Alternative Hypothesis (choose one of the following)

$\begin{array}{lc} i. & H_{A}: \ \mu > \mu_{0} \\ ii. & H_{A}: \ \mu < \mu_{0} \\ iii. & H_{A}: \ \mu \neq \mu_{0} \end{array}$

i. and ii. are one-sided of one-tailed, iii. is two-sided or two-tailed.

T.S. $z = \frac{\overline{y} - \mu_{0}}{\frac{\sigma}{\sqrt{n}}}$

Calculation of p-value (depends on choice of H_A).

$\begin{array}{lc} i. & p-value = P(Z > z) \\ ii. & p-value = P(Z < z) \\ iii. & p-value = 2P(Z > \vert z\vert) \end{array}$

Draw conclusions. If $\alpha$ decision is to be made and $\alpha$ is specified, reject H₀ if the p-value is less than of equal to $\alpha$ .

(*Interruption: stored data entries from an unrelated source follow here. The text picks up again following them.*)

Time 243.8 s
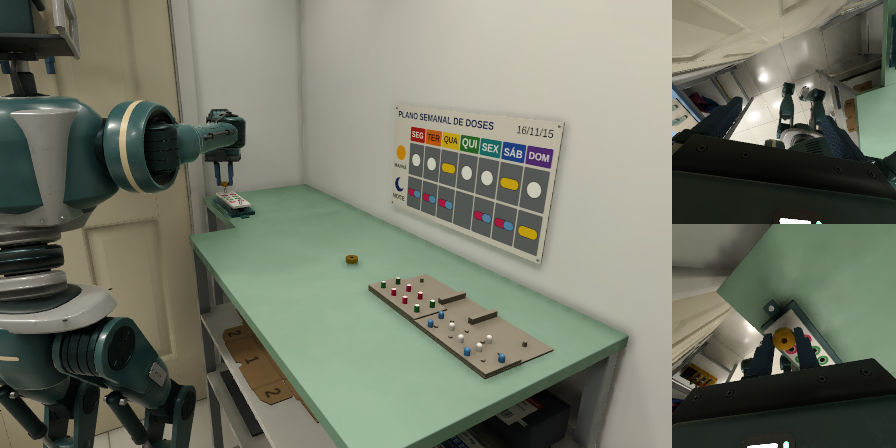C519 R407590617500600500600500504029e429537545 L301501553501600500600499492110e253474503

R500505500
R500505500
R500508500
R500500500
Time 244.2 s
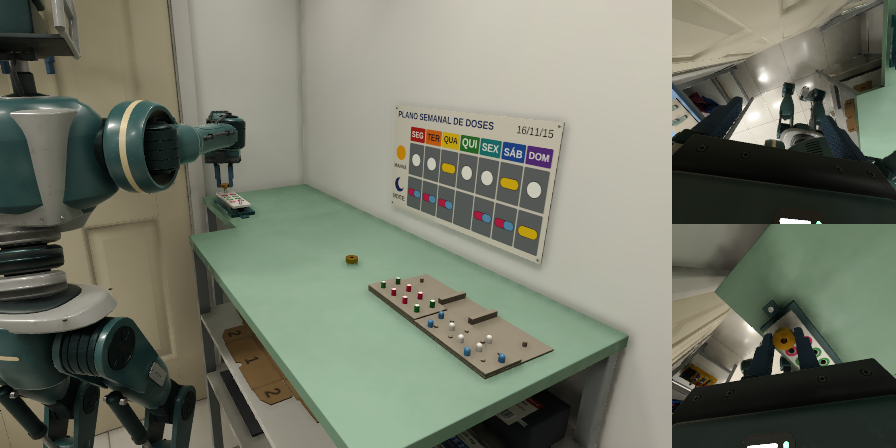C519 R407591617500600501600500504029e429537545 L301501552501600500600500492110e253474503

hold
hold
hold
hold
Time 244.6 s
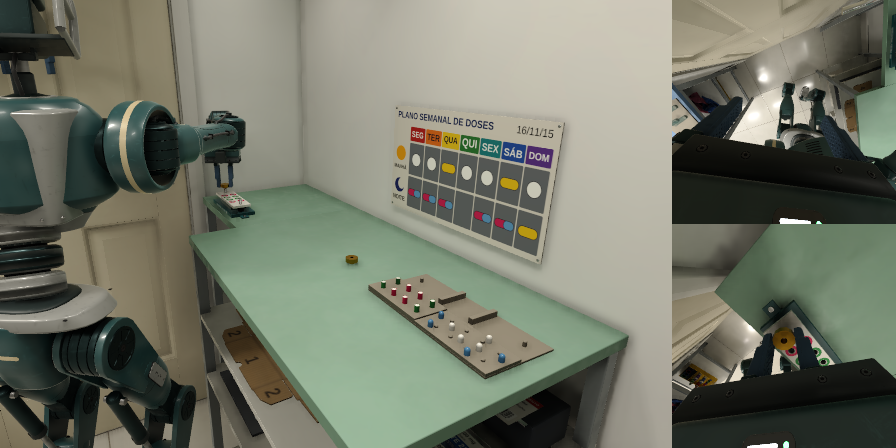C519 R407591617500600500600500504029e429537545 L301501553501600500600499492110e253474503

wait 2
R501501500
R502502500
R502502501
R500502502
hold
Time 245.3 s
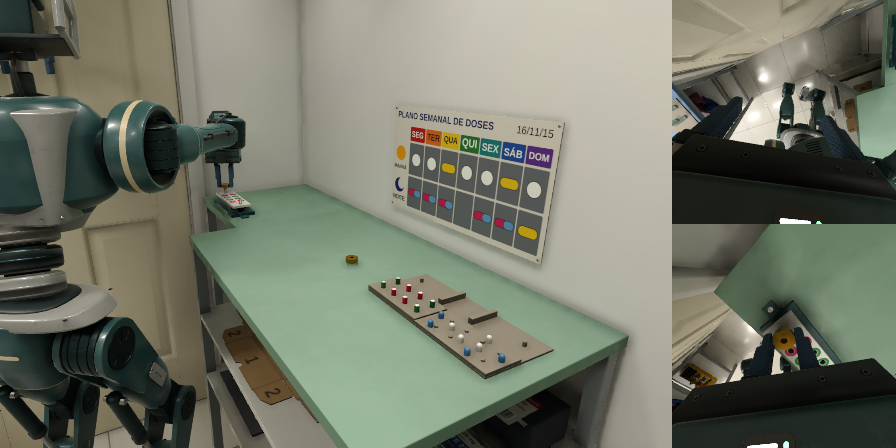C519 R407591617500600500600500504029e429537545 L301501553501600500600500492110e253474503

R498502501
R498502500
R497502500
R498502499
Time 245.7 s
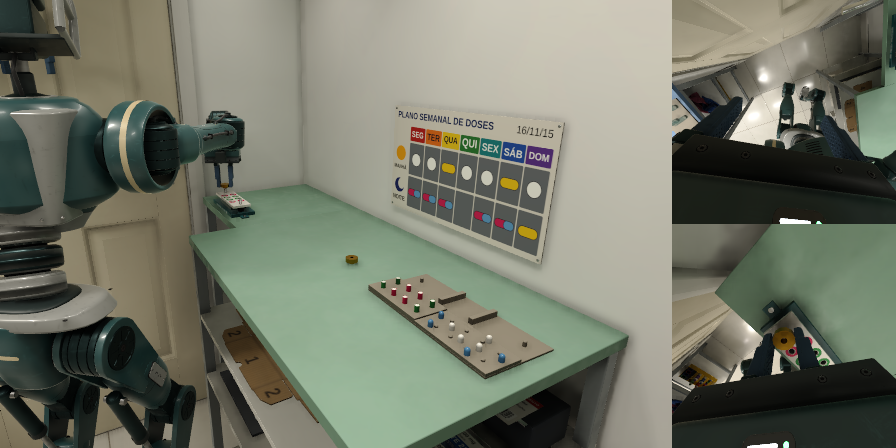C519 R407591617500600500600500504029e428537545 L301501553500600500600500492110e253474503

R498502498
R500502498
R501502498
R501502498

Note that the null and alternative hypothesis are specified before the data is collected. If a test is to be conducted at level $\alpha$ , $\alpha$ is specified before data collection.

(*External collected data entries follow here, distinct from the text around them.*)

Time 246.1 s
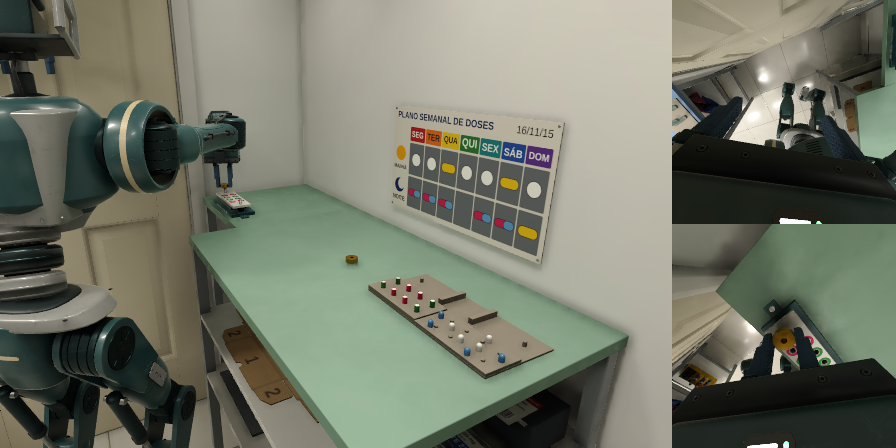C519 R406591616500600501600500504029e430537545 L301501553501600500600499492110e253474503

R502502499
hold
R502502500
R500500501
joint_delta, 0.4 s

Confidence Interval for $\mu$ ( $\sigma$ known)

$\begin{displaymath}\overline{x} \pm z^{*}\frac{\sigma}{\sqrt{n}}\end{displaymath}$

Test for $\mu$ ( $\sigma$ unknown and estimated by s)

Null Hypothesis

$H_{0}: \ \mu = \mu_{0}$ ( $\mu_{0}$ specified)

Alternative Hypothesis (choose one of the following)

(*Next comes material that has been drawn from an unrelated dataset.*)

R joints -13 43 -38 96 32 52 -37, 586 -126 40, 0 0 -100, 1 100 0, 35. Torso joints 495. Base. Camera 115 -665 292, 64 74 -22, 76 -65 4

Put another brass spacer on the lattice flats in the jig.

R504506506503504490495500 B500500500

$\begin{array}{lc} i. & H_{A}: \ \mu > \mu_{0} \\ ii. & H_{A}: \ \mu < \mu_{0} \\ iii. & H_{A}: \ \mu \neq \mu_{0} \end{array}$

i. and ii. are one-sided of one-tailed, iii. is two-sided or two-tailed.

T.S. $z = \frac{\overline{x} - \mu_{0}}{\frac{s}{\sqrt{n}}}$

t has n-1 df

Calculation of p-value (depends on choice of H_A).

$\begin{array}{lc} i. & p-value = P(T > t) \\ ii. & p-value = P(T < t) \\ iii. & p-value = 2P(T > \vert t\vert) \end{array}$

Draw conclusions. If $\alpha$ decision is to be made and $\alpha$ is specified, reject H₀ if the p-value is less than of equal to $\alpha$ .

CONFIDENCE INTERVAL FOR $\mu$ ( $\sigma$ unknown and estimated by s)

$\begin{displaymath}\overline{x} \pm t^{*}\frac{s}{\sqrt{n}}, \ \textrm{where $t$ has $n-1$ df}\end{displaymath}$

Jonathan Payne
1999-03-19